For a while, the 3 papers that failed that year tried to band together: The World Journal Tribune began publishing on September 12, 1966. But instead of combining the best aspects of all 3 papers, it seemed to combine the worst ones, and the money problems of all 3. The WJT, or "Widget," never caught on, and Scripps (W-T&S) and Hearst (J-A) pulled the plug on May 5, 1967.

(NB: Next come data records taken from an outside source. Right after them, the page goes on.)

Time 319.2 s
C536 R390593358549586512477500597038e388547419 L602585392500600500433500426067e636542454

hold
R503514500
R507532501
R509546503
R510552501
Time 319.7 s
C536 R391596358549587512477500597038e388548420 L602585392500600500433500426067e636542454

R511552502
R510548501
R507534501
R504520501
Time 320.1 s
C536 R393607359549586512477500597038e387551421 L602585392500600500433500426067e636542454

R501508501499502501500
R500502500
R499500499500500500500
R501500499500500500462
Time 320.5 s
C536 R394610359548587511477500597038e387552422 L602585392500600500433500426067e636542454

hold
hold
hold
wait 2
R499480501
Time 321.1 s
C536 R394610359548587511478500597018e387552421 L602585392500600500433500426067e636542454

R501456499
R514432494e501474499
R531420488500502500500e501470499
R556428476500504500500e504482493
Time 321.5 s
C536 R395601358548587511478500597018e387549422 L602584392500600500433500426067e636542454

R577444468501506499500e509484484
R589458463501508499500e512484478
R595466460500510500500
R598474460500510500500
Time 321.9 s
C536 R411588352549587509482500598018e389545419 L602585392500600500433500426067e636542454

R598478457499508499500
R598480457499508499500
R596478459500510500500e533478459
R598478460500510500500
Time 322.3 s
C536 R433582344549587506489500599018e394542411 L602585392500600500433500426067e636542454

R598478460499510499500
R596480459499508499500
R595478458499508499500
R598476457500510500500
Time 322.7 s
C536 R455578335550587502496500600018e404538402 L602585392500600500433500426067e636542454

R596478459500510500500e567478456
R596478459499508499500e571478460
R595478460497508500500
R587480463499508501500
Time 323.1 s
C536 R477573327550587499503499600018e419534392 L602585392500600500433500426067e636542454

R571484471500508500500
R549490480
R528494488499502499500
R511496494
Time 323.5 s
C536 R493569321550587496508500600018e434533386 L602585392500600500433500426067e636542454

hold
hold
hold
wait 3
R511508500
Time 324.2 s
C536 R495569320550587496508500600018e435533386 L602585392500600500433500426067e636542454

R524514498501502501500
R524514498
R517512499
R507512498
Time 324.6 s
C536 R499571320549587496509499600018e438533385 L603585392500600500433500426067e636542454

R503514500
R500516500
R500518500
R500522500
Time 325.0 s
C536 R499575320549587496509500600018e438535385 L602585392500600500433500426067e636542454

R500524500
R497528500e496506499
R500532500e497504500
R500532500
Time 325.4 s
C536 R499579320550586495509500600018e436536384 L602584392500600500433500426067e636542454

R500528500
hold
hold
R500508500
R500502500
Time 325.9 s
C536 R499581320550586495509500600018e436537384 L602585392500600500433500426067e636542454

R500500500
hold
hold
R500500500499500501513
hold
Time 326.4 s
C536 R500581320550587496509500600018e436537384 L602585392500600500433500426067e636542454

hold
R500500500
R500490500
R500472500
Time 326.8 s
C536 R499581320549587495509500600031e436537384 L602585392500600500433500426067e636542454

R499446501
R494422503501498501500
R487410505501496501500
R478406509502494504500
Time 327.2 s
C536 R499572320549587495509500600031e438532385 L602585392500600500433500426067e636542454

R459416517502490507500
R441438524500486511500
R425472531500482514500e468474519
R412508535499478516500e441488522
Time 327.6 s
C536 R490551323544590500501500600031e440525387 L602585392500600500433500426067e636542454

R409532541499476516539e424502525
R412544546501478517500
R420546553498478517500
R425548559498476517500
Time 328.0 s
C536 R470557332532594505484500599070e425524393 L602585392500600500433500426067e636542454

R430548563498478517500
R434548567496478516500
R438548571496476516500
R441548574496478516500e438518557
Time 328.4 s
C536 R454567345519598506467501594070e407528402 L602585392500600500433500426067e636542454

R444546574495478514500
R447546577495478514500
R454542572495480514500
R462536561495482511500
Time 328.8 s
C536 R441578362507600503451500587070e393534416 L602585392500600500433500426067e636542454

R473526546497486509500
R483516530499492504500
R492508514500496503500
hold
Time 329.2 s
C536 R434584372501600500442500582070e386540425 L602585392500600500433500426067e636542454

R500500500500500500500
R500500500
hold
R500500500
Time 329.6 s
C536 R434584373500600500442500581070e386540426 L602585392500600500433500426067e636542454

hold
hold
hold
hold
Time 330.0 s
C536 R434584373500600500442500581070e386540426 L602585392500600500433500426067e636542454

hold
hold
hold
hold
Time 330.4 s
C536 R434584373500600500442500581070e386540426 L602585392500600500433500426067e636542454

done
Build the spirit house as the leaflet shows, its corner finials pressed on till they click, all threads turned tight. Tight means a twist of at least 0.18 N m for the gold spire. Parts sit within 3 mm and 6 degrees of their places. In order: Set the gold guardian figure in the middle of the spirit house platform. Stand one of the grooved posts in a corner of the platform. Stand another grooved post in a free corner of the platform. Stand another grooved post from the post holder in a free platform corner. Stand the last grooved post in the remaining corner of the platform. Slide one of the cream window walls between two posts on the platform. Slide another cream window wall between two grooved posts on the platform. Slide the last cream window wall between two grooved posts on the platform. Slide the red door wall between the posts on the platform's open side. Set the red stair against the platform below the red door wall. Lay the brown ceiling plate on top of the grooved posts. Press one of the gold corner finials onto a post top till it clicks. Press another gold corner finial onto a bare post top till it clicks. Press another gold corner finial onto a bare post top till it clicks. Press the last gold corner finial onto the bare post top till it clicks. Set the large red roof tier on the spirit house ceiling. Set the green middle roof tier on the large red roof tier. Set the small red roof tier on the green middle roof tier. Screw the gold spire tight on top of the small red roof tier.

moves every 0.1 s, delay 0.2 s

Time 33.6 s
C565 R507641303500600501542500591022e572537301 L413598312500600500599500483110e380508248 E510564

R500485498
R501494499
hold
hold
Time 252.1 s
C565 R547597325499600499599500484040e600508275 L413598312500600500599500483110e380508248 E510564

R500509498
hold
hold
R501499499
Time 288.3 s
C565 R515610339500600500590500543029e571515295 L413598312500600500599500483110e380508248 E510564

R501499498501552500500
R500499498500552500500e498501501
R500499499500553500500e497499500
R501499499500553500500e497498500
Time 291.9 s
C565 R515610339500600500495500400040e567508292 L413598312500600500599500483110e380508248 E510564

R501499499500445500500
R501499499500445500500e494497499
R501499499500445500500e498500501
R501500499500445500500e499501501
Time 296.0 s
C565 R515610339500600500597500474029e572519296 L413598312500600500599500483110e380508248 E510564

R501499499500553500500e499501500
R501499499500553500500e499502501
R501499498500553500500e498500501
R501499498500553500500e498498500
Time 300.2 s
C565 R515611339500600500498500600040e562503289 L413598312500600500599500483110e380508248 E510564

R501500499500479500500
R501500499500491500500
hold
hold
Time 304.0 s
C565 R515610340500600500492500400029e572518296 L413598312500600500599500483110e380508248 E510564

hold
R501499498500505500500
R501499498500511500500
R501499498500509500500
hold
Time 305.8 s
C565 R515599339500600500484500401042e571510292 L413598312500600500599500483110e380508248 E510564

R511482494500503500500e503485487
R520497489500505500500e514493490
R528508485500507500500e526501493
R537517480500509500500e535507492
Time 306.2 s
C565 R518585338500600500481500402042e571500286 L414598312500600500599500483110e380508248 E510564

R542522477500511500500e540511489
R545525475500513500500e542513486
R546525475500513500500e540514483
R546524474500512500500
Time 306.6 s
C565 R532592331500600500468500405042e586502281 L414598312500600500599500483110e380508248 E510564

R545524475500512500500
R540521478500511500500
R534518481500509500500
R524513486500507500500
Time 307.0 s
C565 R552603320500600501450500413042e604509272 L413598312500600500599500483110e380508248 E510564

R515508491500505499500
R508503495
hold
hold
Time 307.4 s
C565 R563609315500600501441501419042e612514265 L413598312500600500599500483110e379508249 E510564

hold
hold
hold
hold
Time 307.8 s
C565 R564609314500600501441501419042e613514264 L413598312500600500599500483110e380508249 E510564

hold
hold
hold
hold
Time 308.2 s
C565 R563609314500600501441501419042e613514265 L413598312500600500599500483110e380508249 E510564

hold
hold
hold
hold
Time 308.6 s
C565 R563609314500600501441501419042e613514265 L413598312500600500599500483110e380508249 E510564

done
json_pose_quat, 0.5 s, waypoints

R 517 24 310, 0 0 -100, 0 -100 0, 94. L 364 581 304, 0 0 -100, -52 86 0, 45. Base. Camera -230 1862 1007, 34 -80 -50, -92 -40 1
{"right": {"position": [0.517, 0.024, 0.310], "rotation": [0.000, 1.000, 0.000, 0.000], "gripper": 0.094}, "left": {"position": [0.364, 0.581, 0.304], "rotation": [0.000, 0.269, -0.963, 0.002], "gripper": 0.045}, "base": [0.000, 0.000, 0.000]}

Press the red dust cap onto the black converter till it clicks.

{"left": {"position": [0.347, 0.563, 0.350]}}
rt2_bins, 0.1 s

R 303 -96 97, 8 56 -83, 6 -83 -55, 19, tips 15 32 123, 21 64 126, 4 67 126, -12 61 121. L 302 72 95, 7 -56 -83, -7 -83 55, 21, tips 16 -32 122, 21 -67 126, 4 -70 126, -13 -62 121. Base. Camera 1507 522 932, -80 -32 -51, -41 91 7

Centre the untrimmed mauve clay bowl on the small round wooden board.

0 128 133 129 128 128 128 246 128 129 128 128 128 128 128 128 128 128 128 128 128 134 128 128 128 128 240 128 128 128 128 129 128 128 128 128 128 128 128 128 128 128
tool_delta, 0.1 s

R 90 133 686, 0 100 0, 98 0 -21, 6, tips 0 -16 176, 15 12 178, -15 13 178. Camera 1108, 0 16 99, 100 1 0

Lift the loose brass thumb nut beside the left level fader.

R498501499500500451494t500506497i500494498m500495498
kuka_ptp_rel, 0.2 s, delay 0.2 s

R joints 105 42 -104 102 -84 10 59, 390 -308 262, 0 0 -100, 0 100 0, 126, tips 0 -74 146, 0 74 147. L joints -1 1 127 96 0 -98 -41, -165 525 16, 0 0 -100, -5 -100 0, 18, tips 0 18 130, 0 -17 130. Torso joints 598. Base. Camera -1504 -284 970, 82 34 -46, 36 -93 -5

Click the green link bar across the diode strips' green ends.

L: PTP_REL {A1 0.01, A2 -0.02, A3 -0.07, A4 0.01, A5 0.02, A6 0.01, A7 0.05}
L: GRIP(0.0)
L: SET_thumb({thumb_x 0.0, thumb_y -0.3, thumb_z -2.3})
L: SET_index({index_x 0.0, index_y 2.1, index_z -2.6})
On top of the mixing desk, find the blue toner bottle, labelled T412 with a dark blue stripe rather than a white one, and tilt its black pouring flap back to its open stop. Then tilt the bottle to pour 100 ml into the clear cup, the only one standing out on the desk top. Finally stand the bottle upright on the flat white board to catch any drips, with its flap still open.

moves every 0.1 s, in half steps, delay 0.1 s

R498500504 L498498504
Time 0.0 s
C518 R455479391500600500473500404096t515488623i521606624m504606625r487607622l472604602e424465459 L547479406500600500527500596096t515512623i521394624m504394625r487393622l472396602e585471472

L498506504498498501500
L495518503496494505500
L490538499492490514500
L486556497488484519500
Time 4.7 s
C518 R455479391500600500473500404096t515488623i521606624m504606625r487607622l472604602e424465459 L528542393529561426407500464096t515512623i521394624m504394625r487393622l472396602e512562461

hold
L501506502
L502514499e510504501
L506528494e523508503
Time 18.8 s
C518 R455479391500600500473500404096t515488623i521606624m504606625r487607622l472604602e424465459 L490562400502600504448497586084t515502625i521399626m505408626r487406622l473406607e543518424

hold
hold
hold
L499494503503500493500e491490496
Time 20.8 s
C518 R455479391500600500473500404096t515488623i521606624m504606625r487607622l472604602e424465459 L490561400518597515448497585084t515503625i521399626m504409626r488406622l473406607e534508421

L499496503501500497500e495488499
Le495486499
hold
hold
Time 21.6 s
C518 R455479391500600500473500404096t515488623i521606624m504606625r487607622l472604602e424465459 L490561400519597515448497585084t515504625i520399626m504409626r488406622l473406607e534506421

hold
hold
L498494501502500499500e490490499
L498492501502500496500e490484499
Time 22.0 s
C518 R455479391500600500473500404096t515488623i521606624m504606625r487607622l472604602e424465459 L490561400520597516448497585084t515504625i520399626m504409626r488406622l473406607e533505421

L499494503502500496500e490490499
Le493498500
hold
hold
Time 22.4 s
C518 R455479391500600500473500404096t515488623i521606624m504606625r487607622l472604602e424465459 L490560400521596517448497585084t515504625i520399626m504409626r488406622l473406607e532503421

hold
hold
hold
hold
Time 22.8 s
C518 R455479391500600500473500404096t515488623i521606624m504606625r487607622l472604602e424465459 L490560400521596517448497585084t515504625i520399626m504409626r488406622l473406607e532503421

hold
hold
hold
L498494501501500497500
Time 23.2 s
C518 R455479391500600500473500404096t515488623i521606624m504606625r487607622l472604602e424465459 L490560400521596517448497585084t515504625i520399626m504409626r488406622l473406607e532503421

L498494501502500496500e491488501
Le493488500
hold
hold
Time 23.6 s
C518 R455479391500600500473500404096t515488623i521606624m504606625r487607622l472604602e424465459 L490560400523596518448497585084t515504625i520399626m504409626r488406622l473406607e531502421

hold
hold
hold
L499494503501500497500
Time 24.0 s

And so, New York City, which had 10 daily newspapers as recently as 1924, and 7 as recently as the Summer of 1963, was down to 3: The Times, the Daily News and the Post. The Daily News and the Post have each survived 2 existential crises since then, as well as their ideological flip-flop of 1976: Rupert Murdoch bought the Post, turning it from a paper for liberal intellectuals, especially Jewish ones, to a populist conservative paper, as the Daily News had been; and the News then became a liberal paper, though still taking conservative positions on crime in New York (helping Ed Koch and Rudy Giuliani get elected Mayor), the Israeli-Arab conflict, and Cuba.

*

August 15, 1966 was a Monday. These baseball games were played:

* The New York Yankees lost to the Detroit Tigers, 6-5 at Tiger Stadium in Detroit. Mickey Lolich outpitched Mel Stottlemyre. Norm Cash hit a home run, and Al Kaline went 2-for-3 with a walk and an RBI. For the Yankees, Bobby Richardson went 4-for-5 with a home run, and Mickey Mantle went 1-for-4.

* The Baltimore Orioles beat the Boston Red Sox, 4-2 at Fenway Park in Boston. Boog Powell went 4-for-5 with 3 home runs and 4 RBIs, including a home run to win the game in the top of the 11th inning. Brooks Robinson went 0-for-5. Frank Robinson went 1-for-4. Carl Yastrzemski did not start the game, but entered halfway through, and went 1-for-2.

* The Philadelphia Phillies beat the Chicago Cubs, 11-5 at Connie Mack Stadium in Philadelphia. Ernie Banks did not play.

* The Cleveland Indians beat the Washington Senators, 4-3 at Cleveland Municipal Stadium.

* The Chicago White Sox beat the Kansas City Athletics, 4-3 at Comiskey Park in Chicago. Don Buford singled home Gary Peters, a pitcher being used as a pinch-runner, with the winning run in the bottom of the 10th inning. Two New York baseball stars hit home runs for the Pale Hose: Former Yankee 1st baseman Bill "Moose" Skowron, and future Met center fielder Tommie Agee.

* The Minnesota Twins beat the California Angels, 5-3 at Metropolitan Stadium in the Minneapolis suburb of Bloomington, Minnesota.

* The Atlanta Braves beat the Houston Astros, 4-2 at the Astrodome in Houston. Hank Aaron went 1-for-5, and Eddie Mathews hit a home run.

* The Los Angeles Dodgers beat the Cincinnati Reds, 4-3 at Dodger Stadium in Los Angeles. Pete Rose went 3-for-5 with an RBI.
 
* And the New York Mets, the Pittsburgh Pirates, the St. Louis Cardinals and the San Francisco Giants were not scheduled.